Fourier Transform of Negative Argument

The Fourier transform of a function is given by \[ \mathcal{F}\{f(x)\} = \int_{-\infty}^{\infty} f(x) e^{-i\xi x} \,dx. \] For the function \( f(-x) \), the Fourier transform becomes \[ \mathcal{F}\{f(-x)\} = \int_{-\infty}^{\infty} f(-x) e^{-i\xi x} \,dx. \] By substituting \( u = -x \), which gives \( du = -dx \), we find \[ = \int_{\infty}^{-\infty} f(u) e^{i\xi u} (-du) = \int_{-\infty}^{\infty} f(u) e^{i\xi u} \,du = \mathcal{F}\{f(x)\}(-\xi), \] which shows that the Fourier transform of \( f(-x) \) is the original Fourier transform evaluated at \(-\xi\).

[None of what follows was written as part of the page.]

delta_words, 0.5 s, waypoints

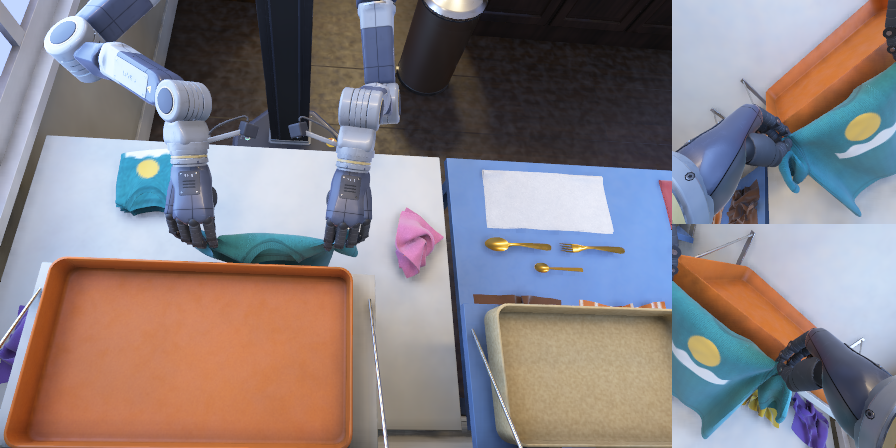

Fourier Transform of a Shifted Function

For the function \( f(x-x_0) \), the Fourier transform is given by \[ \mathcal{F}\{f(x-x_0)\} = \int_{-\infty}^{\infty} f(x-x_0) e^{-i\xi x} \,dx. \] By substituting \( u = x-x_0 \), which implies \( x = u+x_0 \) and \( dx = du \), we have \[ = \int_{-\infty}^{\infty} f(u) e^{-i\xi (u+x_0)} \,du \] \[ = e^{-i\xi x_0} \int_{-\infty}^{\infty} f(u) e^{-i\xi u} \,du = e^{-i\xi x_0} \mathcal{F}\{f(x)\}, \] indicating that the Fourier transform of a shifted function is the product of the original Fourier transform and a complex exponential term.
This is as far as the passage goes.